This Is The Part Of Your Brain That Experiences Jealousy

Male Tiki monkeys get jealous when they see their partners with other males. Now we have identified the part of their, and probably our, brains that is responsible. Mr Meijer/Shutterstock

Monkeys get jealous too, and a new study has identified the responsible part of the brain, which is likely to be the same in humans. It is hoped that understanding the neuroscience of jealousy will assist people striving to control it.

There's a social assumption that jealousy is normal in romantic relationships but pathological elsewhere, like in friendships. Yet the spectrum of how jealous people get is exceptionally broad.

Research trying to explain this variation has generally used prairie voles, which are easy to work with, but not exactly close relatives of humans. Professor Karen Bales of the University of California, Davis has done plenty of vole research herself, but wanted to investigate brains more similar to our own. She turned to coppery titi monkeys (Callicebus cupreus), which form long-term pair bonds, become distressed when separated from their partners, and guard their mates.

"Male titi monkeys show jealousy much like humans and will even physically hold their partner back from interacting with a stranger male," Bales said in a statement

In Frontiers in Ecology and Evolution Bales reports that when male titis were caged so they could see either their own mate or an unknown female with an unfamiliar male, sharp differences emerged.

Males that watched their mates interact with other males had higher levels of the stress hormone cortisol afterward, as well as higher testosterone. The more they observed, the higher their cortisol levels became.

When the brains of these jealous monkeys were studied using PET and MRI scans, they had higher uptakes of a marker for sugar consumption in three parts of the brain, compared to the monkeys who had just watched two strangers.

Of the parts of the brain studied, the cingulate cortex, known to be associated with social pain in humans, was judged the most significant. "Increased activity in the cingulate cortex fits with the view of jealousy as social rejection," Bales said. 

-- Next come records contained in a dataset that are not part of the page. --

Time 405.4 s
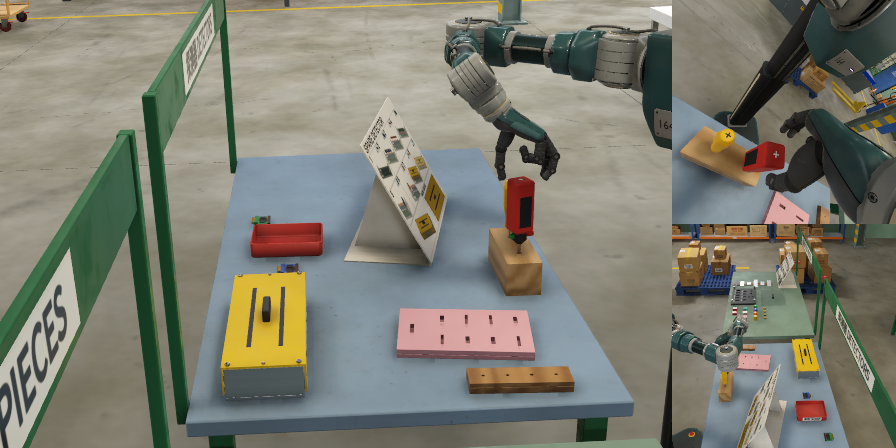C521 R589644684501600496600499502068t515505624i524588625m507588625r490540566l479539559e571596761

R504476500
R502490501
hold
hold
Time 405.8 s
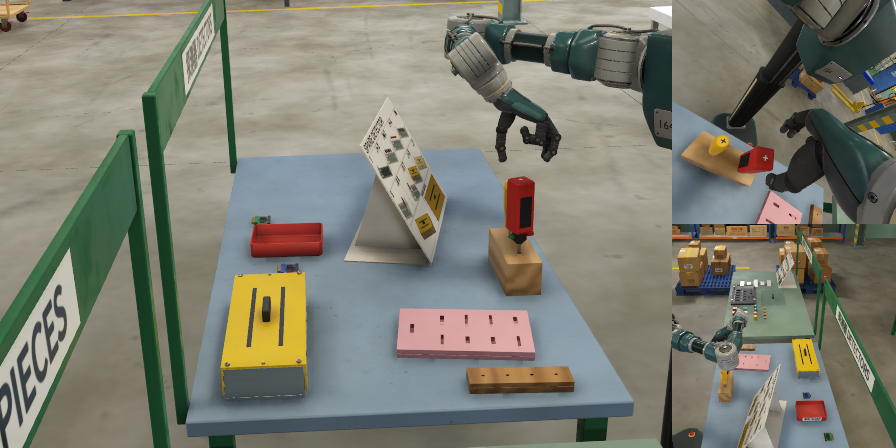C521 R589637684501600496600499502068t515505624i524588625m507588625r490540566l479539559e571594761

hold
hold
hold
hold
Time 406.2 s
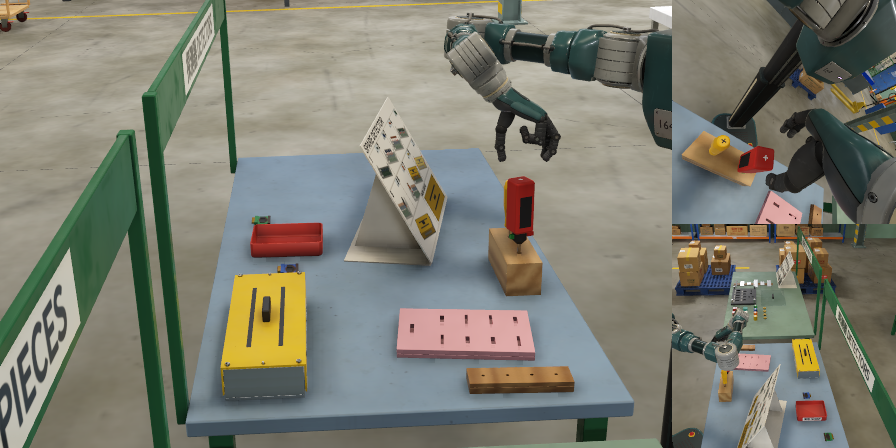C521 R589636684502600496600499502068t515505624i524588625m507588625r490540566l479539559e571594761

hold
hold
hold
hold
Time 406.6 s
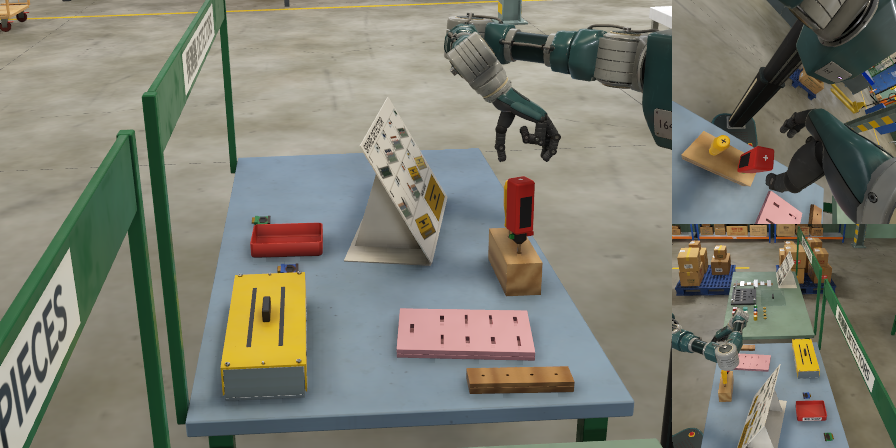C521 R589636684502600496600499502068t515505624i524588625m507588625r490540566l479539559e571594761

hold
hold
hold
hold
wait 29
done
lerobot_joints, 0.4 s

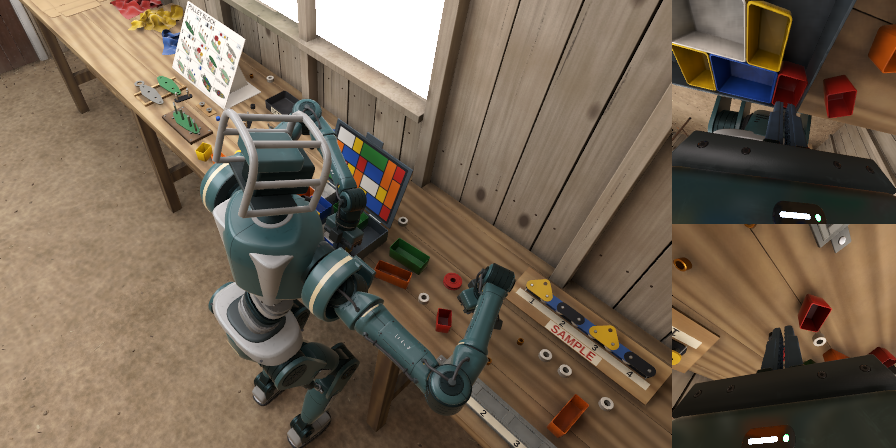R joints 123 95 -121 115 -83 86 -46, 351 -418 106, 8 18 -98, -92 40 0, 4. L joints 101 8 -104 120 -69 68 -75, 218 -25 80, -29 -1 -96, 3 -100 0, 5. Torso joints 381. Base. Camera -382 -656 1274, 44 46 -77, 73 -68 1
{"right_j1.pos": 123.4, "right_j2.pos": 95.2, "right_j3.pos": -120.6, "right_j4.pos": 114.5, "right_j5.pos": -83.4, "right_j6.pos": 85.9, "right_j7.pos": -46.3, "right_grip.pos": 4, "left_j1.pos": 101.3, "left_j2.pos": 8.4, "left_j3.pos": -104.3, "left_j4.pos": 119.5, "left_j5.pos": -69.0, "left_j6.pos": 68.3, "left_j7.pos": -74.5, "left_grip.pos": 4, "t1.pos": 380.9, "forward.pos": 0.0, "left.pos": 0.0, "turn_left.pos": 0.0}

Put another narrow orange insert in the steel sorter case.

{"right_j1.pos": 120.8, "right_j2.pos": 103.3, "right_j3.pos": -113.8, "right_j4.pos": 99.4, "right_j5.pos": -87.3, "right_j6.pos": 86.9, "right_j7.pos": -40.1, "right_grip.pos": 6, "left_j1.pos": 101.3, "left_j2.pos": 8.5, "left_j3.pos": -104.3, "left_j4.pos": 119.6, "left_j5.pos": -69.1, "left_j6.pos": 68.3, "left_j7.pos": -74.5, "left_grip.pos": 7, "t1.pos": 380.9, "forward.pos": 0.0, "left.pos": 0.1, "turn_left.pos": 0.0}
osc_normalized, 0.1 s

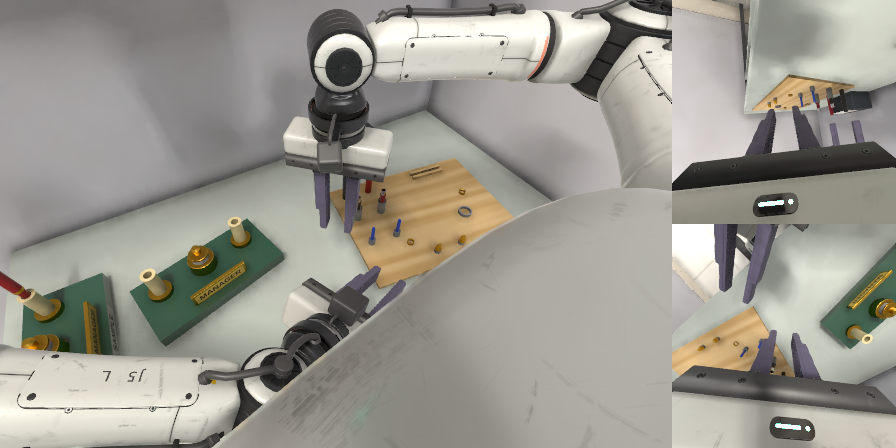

Bales found both similarities and differences between primates and rodents. "Monogamy probably evolved multiple times so it is not surprising that its neurobiology differs between different species," she said.  "However it seems as though there has been convergent evolution when it comes to the neurochemistry of pair bonding and jealousy."

Bales told IFLScience; “The project could be extended to humans,” but it is challenging to induce jealousy in people who know they are part of a research project. “We're probably a long way from a treatment for excessive jealousy,” she added, “but this could certainly be a first step.” Her team are working to identify receptors for the hormones oxytocin and vasopressin which, in combination with this work, could provide clues on how to control jealous emotions.